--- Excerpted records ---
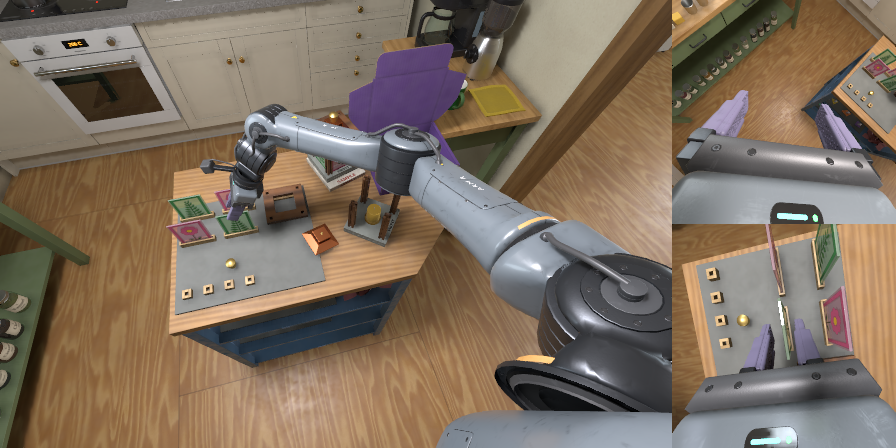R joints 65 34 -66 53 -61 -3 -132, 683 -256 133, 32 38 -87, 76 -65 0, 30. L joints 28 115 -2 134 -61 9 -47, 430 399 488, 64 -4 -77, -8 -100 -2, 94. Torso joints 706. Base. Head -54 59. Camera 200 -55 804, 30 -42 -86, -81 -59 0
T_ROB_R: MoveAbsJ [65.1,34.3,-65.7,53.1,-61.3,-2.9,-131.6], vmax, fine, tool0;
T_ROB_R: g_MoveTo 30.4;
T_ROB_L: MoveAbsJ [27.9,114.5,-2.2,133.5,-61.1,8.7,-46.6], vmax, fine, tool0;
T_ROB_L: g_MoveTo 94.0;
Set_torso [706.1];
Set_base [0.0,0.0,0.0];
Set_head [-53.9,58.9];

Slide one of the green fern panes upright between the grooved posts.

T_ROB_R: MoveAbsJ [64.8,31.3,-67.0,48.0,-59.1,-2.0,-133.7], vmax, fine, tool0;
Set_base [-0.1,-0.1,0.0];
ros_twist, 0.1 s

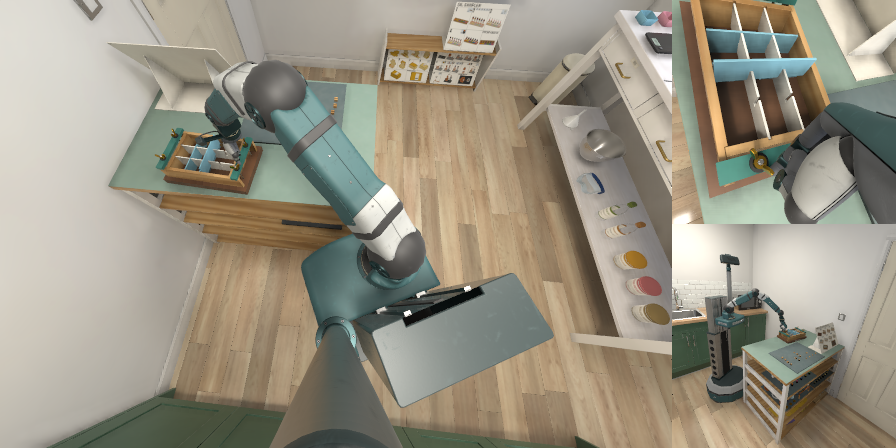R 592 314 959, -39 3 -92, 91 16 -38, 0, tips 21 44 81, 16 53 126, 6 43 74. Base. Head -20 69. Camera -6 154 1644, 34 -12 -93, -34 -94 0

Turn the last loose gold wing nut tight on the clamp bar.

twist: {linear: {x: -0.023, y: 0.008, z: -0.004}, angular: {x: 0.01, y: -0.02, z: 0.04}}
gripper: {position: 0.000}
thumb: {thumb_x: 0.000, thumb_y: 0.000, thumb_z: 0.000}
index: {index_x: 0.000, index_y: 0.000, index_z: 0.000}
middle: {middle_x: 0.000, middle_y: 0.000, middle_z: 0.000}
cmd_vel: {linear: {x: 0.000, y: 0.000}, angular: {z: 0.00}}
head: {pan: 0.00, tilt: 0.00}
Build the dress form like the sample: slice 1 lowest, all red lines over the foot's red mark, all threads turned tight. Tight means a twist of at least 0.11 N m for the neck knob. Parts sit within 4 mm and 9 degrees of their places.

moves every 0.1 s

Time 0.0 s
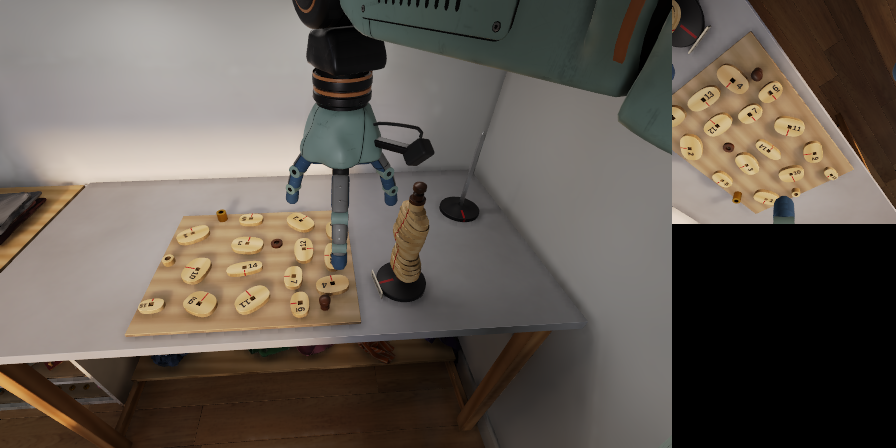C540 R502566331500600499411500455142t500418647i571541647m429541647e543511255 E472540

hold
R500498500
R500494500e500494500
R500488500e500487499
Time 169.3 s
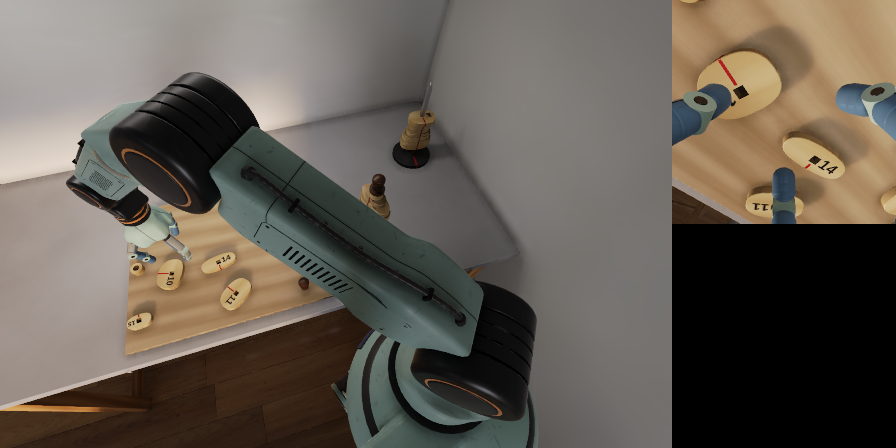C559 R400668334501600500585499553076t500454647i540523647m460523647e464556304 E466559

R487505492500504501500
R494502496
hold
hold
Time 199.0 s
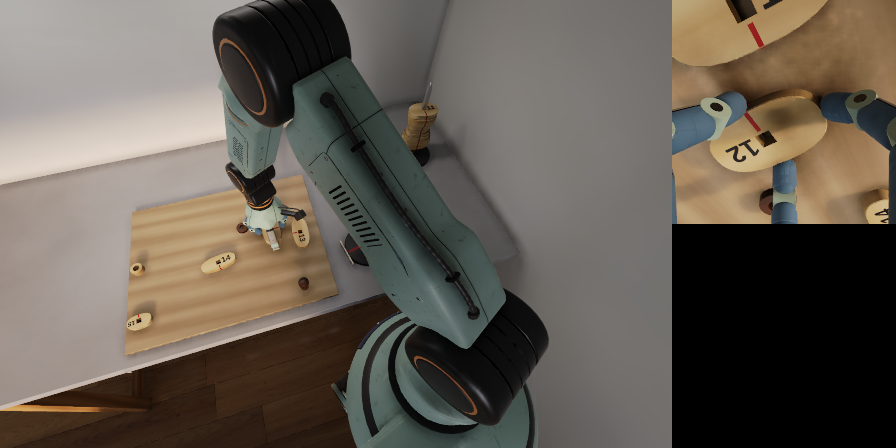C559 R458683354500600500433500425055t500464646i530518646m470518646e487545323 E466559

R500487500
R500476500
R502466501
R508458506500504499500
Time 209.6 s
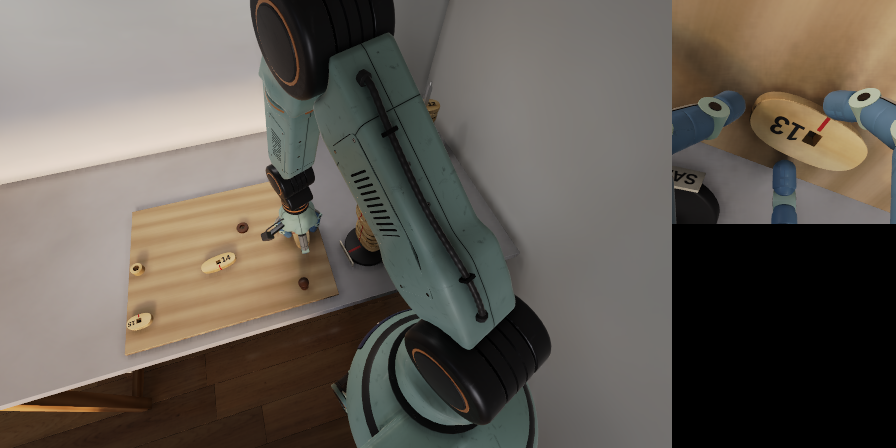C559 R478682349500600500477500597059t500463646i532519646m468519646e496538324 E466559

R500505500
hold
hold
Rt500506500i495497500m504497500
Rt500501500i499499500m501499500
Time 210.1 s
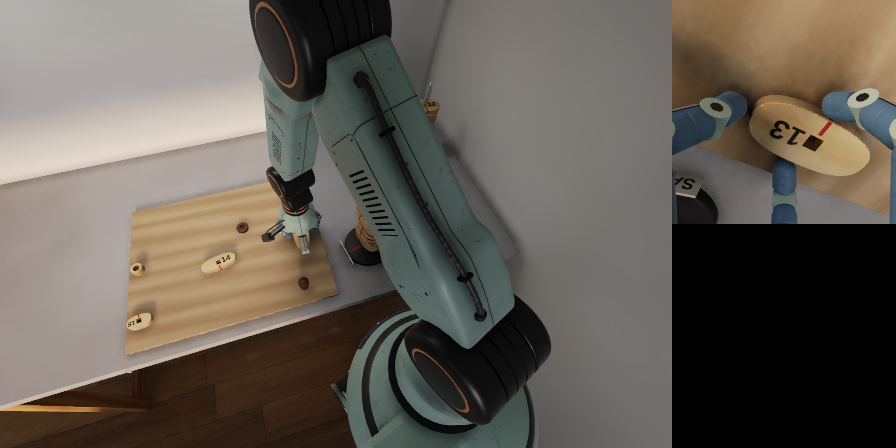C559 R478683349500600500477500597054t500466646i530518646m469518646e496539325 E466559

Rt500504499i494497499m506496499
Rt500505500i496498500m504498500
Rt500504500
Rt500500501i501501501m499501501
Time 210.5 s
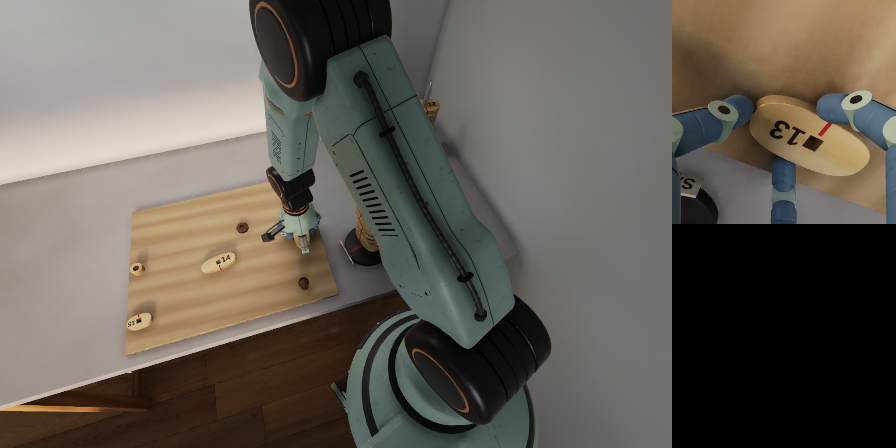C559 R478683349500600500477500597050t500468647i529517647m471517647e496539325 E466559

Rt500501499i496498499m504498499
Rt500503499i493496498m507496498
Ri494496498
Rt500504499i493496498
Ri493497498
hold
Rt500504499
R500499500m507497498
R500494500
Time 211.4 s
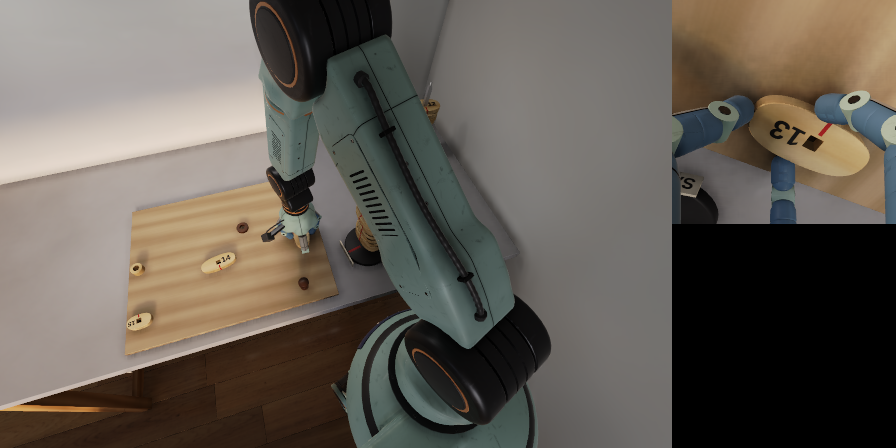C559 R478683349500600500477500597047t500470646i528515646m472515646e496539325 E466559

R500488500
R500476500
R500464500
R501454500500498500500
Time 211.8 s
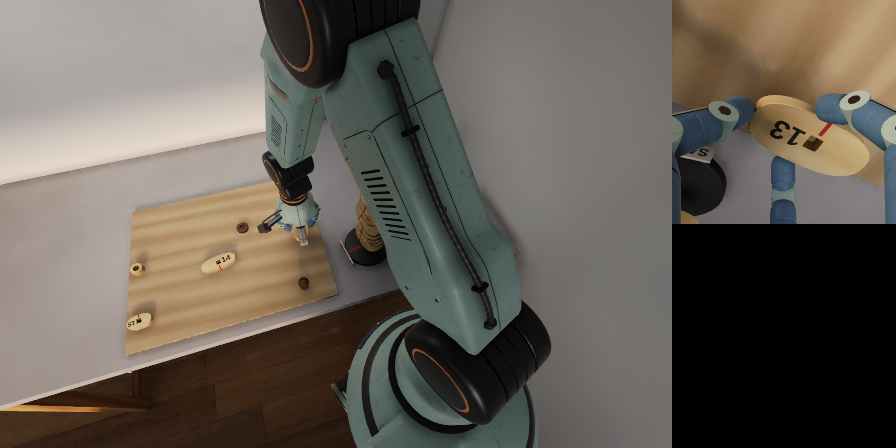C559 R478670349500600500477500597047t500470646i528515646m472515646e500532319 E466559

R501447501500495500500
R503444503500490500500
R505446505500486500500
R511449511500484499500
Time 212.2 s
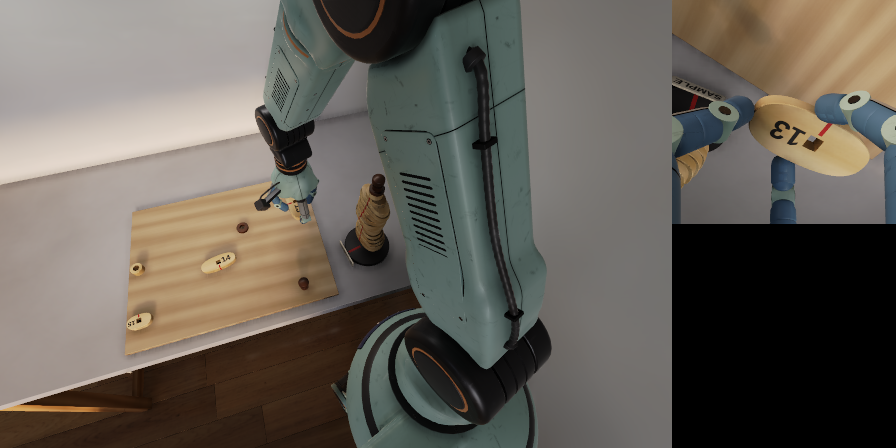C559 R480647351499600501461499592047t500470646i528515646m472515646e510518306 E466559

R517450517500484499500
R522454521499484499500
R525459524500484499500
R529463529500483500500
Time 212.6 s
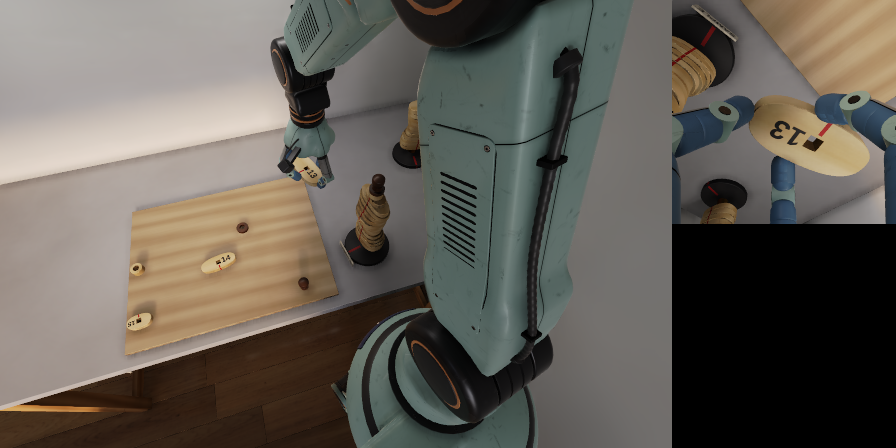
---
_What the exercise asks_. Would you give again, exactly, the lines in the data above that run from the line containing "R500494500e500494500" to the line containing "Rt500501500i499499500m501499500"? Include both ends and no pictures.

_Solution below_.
R500494500e500494500
R500488500e500487499
Time 169.3 s
C559 R400668334501600500585499553076t500454647i540523647m460523647e464556304 E466559

R487505492500504501500
R494502496
hold
hold
Time 199.0 s
C559 R458683354500600500433500425055t500464646i530518646m470518646e487545323 E466559

R500487500
R500476500
R502466501
R508458506500504499500
Time 209.6 s
C559 R478682349500600500477500597059t500463646i532519646m468519646e496538324 E466559

R500505500
hold
hold
Rt500506500i495497500m504497500
Rt500501500i499499500m501499500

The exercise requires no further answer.